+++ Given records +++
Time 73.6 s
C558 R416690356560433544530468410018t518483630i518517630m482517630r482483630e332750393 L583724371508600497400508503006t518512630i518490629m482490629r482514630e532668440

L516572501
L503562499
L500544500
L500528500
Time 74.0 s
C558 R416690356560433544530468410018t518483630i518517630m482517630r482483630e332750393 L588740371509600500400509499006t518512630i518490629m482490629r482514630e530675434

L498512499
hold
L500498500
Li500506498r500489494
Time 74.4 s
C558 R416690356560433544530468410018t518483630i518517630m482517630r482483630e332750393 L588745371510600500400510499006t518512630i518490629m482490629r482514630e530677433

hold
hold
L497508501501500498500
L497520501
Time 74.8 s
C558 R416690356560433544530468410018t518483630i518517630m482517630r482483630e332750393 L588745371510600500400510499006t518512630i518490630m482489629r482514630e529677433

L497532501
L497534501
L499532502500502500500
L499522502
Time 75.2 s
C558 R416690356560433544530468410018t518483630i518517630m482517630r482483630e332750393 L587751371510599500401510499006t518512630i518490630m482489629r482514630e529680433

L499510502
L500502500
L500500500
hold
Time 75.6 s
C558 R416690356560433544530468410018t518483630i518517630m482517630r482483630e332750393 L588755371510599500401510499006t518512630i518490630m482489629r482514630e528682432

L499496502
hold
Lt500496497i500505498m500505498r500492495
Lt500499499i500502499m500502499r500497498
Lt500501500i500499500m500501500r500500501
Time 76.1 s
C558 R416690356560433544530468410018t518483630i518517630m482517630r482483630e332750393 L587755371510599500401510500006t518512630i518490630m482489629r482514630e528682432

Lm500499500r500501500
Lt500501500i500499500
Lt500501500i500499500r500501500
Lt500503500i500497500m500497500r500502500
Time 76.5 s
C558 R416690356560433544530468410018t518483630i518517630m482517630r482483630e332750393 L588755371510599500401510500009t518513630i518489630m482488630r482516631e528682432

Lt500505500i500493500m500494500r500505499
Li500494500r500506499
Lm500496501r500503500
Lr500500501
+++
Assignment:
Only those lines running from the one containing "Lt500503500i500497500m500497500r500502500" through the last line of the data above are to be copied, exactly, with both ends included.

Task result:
Lt500503500i500497500m500497500r500502500
Time 76.5 s
C558 R416690356560433544530468410018t518483630i518517630m482517630r482483630e332750393 L588755371510599500401510500009t518513630i518489630m482488630r482516631e528682432

Lt500505500i500493500m500494500r500505499
Li500494500r500506499
Lm500496501r500503500
Lr500500501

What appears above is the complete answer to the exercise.